En outre, un certain nombre de dispositions ou leur interprétation par les services de l'État conduisent à l'alourdissement du dispositif des études d'impact. Le décret n° 2011-2019 du 29 décembre 2011 portant réforme des études d'impact des projets de travaux, d'ouvrages ou d'aménagements, entré en vigueur le 1 er juin 2012, a introduit une novation, comparée par M. Delarue à une « zone grise » : le préfet dispose d'un pouvoir d'opportunité quant à la réalisation d'une étude d'impact en-deçà d'un certain seuil. En effet, seuls sont désormais soumis à étude d'impact les projets mentionnés en annexe de l'article R. 122-2 du code de l'environnement. En fonction de seuils qu'il définit, le décret impose, soit une étude d'impact obligatoire en toutes circonstances, soit une étude d'impact au cas par cas, après un examen du projet par l'autorité de l'État compétente en matière d'environnement.
En outre, la loi sur l'eau et les milieux aquatiques précitée ne prévoit aucun délai d'instruction : M. Delarue estime qu'une autorisation tacite s'avère nécessaire, passé un certain délai non défini.
Ainsi, plus généralement, comme l'a justement relevé le conseil général de l'environnement et du développement durable (CGEDD) 17 ( * ) , « une question déterminante en matière d'urbanisme est celle de l'instabilité du droit et de la transition entre les régimes applicables ». Toute modification d'une règle en matière d'urbanisme nécessite une disposition de pérennisation pour protéger les territoires ayant mis en oeuvre des outils dans l'ancienne procédure.

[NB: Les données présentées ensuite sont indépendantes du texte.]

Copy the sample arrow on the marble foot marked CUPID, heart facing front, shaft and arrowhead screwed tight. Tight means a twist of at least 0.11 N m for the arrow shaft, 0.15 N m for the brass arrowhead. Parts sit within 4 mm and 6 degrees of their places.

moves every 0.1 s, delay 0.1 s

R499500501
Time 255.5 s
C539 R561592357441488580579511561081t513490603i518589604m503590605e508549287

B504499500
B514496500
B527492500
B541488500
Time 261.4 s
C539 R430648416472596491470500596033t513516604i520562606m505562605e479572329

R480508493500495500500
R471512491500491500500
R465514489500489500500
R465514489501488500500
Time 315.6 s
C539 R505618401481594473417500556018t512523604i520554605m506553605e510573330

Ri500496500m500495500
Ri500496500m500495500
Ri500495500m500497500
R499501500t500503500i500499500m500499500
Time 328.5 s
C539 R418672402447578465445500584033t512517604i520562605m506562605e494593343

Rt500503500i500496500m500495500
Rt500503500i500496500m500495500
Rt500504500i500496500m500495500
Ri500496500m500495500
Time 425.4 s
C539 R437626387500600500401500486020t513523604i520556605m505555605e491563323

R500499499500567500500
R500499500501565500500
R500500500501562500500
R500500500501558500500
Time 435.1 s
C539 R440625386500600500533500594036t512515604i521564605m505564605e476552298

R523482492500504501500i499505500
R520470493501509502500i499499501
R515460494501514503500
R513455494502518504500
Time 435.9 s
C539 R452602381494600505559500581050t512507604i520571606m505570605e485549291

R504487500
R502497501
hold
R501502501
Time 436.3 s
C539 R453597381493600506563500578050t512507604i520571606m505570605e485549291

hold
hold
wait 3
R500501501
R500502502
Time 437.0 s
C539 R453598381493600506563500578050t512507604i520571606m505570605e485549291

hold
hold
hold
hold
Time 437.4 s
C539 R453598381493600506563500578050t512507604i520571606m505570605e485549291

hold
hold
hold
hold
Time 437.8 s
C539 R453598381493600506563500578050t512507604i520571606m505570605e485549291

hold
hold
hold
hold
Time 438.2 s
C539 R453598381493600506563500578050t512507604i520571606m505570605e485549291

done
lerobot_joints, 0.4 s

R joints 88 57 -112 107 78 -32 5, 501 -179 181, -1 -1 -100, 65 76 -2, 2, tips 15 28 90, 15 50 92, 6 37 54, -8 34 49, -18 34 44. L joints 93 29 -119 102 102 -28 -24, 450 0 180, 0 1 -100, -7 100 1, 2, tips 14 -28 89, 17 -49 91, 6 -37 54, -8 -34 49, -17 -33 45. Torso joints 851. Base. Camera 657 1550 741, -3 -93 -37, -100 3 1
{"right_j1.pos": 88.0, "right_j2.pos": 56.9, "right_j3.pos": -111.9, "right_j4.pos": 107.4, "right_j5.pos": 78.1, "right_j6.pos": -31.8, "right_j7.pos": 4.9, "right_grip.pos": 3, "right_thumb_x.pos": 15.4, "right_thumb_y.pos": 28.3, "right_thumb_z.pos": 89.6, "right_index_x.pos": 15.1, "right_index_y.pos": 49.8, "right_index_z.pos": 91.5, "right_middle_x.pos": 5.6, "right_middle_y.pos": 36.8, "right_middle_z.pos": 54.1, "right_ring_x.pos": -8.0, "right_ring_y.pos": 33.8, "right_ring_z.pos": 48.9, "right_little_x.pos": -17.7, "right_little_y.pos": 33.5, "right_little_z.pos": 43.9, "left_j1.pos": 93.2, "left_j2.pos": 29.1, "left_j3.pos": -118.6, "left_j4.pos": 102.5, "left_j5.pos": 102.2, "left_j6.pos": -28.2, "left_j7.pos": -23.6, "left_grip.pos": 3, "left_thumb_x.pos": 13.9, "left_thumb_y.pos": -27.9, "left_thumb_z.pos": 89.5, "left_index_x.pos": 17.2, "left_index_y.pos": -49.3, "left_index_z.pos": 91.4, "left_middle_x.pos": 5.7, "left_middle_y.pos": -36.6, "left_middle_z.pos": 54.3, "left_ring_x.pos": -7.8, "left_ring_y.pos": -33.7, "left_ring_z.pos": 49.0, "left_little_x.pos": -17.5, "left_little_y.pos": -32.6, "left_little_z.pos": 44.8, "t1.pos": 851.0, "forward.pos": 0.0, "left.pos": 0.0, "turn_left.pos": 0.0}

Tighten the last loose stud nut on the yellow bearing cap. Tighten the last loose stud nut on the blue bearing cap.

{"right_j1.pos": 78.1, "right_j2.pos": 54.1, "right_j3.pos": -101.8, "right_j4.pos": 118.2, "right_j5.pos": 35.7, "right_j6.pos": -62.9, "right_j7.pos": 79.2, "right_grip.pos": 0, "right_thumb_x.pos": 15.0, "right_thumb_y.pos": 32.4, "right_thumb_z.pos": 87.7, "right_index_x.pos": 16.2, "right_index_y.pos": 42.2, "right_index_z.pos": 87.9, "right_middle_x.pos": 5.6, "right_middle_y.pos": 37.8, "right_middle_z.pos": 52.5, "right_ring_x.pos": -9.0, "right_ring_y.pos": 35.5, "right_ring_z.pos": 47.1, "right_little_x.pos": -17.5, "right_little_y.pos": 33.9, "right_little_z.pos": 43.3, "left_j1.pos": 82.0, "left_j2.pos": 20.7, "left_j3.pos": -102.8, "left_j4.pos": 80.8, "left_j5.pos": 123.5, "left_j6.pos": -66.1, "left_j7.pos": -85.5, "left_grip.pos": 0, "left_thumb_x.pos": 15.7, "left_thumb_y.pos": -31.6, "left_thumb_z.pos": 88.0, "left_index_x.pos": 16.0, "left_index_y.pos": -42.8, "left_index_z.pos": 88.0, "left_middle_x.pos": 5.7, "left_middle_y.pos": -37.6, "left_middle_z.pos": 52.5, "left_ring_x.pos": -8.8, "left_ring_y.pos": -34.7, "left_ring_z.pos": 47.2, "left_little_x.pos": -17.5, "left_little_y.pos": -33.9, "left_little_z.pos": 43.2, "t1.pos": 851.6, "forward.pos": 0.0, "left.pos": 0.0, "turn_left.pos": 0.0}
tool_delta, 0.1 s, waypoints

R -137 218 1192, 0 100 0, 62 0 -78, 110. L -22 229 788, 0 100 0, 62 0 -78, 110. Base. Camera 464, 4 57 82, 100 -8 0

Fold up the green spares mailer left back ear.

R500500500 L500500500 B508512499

Bien que cette nécessaire protection concoure à une complexification croissante du droit de l'urbanisme, elle s'avère toutefois indispensable pour protéger la sécurité juridique des dispositifs.
* 1 Premier alinéa de l'article L. 111-1-1 du code de l'urbanisme.
* 2 Articles L. 145-1 à L. 146-9 du code de l'urbanisme.
* 3 Article L. 122-1 du code de l'urbanisme.
* 4 Article L. 212-10 du code de l'environnement.
* 5 Article L. 122-1-12 du code de l'urbanisme.
* 6 Article L. 122-1-13 du code de l'urbanisme.
* 7 Article L. 122-1-12 du code de l'urbanisme.
* 8 Article L. 147-1 du code de l'urbanisme.
* 9 Article L. 122-1-15 du code de l'urbanisme.
* 10 Article L. 123-1-9 du code de l'urbanisme.
* 11 Article L. 123-1-1-1 du code de l'urbanisme.
* 12 Article L. 124-2 du code de l'urbanisme.
* 13 Rapport n° 552 (2008-2009) de MM. Dominique Braye, Louis Nègre, Bruno Sido et Daniel Dubois, fait au nom de la commission de l'économie, déposé le 9 juillet 2009.
* 14 Article L. 122-1-1 du code de l'urbanisme.
* 15 Article L. 311-1 du code de l'urbanisme.
* 16 Article L. 311-2 du code de l'urbanisme.
* 17 « Le plan local d'urbanisme intercommunal (PLUi) intégrateur : assurer la réussite d'une réforme essentielle », Conseil général de l'environnement et du développement durable, juillet 2013.